Pardon my cynicism, but does anyone else get the impression that the new End of Life announcement is framed in terms of "we are pleased to announce the open source release of..."

i.e. Let's outsource support for this sucker! I mean, how excited am I supposed to get, in 2005, about a techmology that allows me to marshall/unmarshall data and call remote procedures over the 'net? Isn't that already being done (a lot) by the various CORBA and RPC stuff already running on my Linux box?

Re:Is this an End of Life announcement? (1)

jd (1658) | more than 9 years ago | (#11367532)

IIRC, CORBA is derived from DCE. DCE's only advantage over CORBA is that it's not quite so heavy, so should run faster.


The relationship between DCE and Sun's RPC, I'm not sure. I -think- Sun's RPC is the RPC component of DCE broken out and modified to be stand-alone, making it the lightest-weight of the lot.

Re:Is this an End of Life announcement? (1)

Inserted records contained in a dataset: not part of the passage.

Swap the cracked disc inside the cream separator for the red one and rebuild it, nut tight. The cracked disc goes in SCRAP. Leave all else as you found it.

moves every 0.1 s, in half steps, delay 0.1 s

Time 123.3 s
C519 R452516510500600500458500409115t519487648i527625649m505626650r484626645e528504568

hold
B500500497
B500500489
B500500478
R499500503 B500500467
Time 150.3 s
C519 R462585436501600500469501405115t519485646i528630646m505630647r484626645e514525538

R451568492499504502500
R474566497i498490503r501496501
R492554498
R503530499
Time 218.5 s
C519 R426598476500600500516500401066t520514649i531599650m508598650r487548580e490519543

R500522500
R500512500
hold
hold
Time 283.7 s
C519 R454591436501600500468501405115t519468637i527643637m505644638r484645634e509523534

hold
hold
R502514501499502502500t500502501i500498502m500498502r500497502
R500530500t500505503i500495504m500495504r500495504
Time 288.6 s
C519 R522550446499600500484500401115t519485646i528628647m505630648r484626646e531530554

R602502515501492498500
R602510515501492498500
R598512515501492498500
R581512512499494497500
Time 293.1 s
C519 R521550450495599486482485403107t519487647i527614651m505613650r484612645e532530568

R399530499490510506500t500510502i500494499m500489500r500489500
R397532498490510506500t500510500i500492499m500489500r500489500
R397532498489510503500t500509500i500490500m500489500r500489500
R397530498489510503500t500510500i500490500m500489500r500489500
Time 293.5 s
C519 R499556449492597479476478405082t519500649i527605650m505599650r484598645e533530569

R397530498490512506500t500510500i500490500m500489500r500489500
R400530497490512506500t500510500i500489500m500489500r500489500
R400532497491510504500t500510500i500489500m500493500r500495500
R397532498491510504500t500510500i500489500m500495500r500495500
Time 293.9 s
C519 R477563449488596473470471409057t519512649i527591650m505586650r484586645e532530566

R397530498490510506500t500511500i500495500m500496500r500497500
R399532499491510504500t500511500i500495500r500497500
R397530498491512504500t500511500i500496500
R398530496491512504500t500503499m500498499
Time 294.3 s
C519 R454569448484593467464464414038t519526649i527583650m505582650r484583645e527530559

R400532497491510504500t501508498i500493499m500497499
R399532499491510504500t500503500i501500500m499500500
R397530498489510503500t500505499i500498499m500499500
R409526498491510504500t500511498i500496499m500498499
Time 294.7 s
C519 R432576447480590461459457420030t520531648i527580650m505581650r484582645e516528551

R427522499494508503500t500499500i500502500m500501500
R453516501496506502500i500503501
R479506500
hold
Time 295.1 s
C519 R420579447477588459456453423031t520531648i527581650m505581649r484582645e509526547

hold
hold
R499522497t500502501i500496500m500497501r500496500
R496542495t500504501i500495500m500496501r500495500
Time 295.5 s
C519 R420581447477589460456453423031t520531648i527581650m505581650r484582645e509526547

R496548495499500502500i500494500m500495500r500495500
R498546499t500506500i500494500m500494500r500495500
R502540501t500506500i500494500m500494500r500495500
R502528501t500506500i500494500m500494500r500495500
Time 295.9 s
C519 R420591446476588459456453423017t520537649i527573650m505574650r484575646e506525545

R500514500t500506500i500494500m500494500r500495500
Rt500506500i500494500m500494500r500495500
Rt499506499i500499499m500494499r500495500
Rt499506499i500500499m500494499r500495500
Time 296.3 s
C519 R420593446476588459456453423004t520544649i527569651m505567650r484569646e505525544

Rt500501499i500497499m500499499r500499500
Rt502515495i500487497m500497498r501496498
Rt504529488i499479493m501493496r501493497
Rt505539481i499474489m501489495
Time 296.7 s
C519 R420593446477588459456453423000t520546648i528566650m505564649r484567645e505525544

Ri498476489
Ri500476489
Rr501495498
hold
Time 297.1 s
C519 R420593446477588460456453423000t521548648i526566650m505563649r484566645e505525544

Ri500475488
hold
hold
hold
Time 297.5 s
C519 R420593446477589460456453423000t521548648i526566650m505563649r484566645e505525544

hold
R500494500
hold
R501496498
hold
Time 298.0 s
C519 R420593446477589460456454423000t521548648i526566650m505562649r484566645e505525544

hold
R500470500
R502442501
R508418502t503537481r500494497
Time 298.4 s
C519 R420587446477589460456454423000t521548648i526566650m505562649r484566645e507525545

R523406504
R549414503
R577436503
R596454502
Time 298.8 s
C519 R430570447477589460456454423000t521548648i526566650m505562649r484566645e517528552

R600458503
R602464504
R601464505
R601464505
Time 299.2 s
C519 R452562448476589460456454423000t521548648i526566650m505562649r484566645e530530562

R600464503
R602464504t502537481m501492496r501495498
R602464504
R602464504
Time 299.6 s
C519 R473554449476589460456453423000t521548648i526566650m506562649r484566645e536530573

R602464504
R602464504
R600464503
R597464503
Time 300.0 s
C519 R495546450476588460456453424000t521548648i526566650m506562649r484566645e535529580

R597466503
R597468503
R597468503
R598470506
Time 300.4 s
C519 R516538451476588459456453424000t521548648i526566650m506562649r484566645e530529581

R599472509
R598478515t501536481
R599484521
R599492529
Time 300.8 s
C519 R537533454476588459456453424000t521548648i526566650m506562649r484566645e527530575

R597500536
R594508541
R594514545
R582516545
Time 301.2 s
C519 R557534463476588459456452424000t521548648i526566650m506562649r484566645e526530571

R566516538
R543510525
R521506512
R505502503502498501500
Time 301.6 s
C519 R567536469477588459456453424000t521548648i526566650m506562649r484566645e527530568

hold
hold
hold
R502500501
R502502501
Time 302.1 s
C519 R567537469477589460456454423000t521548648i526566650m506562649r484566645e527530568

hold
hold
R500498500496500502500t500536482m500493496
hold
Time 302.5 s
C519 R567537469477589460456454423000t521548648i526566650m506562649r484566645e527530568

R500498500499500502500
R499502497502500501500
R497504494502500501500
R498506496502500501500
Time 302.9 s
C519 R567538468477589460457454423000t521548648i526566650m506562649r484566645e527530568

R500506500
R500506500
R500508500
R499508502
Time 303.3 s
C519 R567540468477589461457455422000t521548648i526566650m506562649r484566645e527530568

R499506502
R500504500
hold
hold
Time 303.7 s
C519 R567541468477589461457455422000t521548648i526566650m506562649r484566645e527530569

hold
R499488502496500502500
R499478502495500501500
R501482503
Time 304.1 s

lkcl (517947) | more than 9 years ago | (#11367649)

DCOM is to DCE/RPC as
CORBA is to CORBA's underlying RPC mechanism.

DCE/RPC bears no relation to CORBA's RPC mechanism.

Sun's ONC/RPC bears no relation to DCE/RPC.

ONC/RPC uses something called XDR for its data representation;

DCE/RPC uses NDR (network data representation) which was designed by Apollo (who were acquired by HP)

Re:Is this an End of Life announcement? (2, Funny)

lkcl (517947) | more than 9 years ago | (#11367685)

fucking alphabet soup. no wonder my head has turned to jelly from too much slashdotting.

Major examples/failures (1)

dhfoo (238759) | more than 9 years ago | (#11366943)

Using Accentures [accenture.com] implementation [entegrity.com] as an example doesn't say much about DCE/RPCs robustness. It has been plagued by problems as Computer Weekly reports [computerweekly.com] .

This means DFS as well. (1)

Ober (12002) | more than 9 years ago | (#11366977)

Given what a good filesystem DFS is this will be nice to have access to all the features of DCE/DFS and give OpenAFS a run for its money.

But seriously DFS has a lot of core features that can even cause problems for DFS vendor Entegrity.

I smell a new project called OpenDFS

Where's the LGPL? (1)

ukh (715582) | more than 9 years ago | (#11367748)

Apart from the press release, where does it actually
say that it's licensed under LGPL? The press release does not even make it clear that it really is the GNU LGPL, nor exactly what version of DCE the "Open" Group is supposed to release. But, if they really do release the stuff (although it's probably 10 years late), better now than never.

Re:Where's the LGPL? (2, Informative)

lkcl (517947) | more than 9 years ago | (#11367797)

from the press release:

Previously, the DCE source was only available under a traditional license. Making it available under a recognized open source license (LGPL) both increases the accessibility of DCE as an interoperability technology, and permits a broader community to work on the source to expand its features and keep it current.